No governing New York cases have been submitted to us. However, Haben v Anderson (232 Ill App 3d 260, 597 NE2d 655) and Quinn v Sigma Rho Ch. of Beta Theta Pi Fraternity (155 Ill App 3d 231, 507 NE2d 1193) are instructive. On facts similar to ours, both Illinois courts found a common-law right of action, under traditional tort concepts (i.e., duty, wrongful act, proximate cause and injury), where the underage drinker had been coerced and bullied into a state of intoxication as a condition of admittance to a college fraternity. Both courts recognized the enormous peer pressures operating upon young men, beyond childhood but not yet adults, who find themselves in the throes of male bonding. We concur in that assessment and adopt the view of the Anderson court that the coercive effect of the initiation ritual, and related issues of culpable conduct, "are questions for the trier of fact to resolve” (232 Ill App 3d, at 267, 597 NE2d, at 659).

Nothing in Sheehy (supra) is inconsistent with the result we reach on this threshold motion for dismissal. If the evidence at trial establishes that the drinking of intoxicants by the decedent was voluntary, and not a de facto requirement imposed upon him as a condition of admission to the brotherhood, the Sheehy rule would preclude any common-law right of recovery for conscious pain and suffering by the decedent. In that event, only the estate could recover for any resulting economic loss, within the parameters drawn by section 11-100 of the General Obligations Law. If, on the other hand, the evidence shows that the drinking was imposed upon the pledges, and that their obedience was extracted as an express or implied condition of membership, the Sheehy rule would not preclude a survival action for conscious pain and suffering. The jury, of course, would be free to consider the decedent’s own culpable conduct.

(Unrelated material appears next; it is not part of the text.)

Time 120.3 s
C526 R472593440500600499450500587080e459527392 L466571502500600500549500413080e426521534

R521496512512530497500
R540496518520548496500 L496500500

*970The plaintiff, we hold, has asserted a valid survival cause of action for pain and suffering arising out of the alleged negligent conduct of defendants. While the plaintiff has asserted this claim under two different rubrics in the complaint, we see no practical need to differentiate the two when both allege the same wrong which would merit the same relief.

The defendants’ motions are denied without prejudice.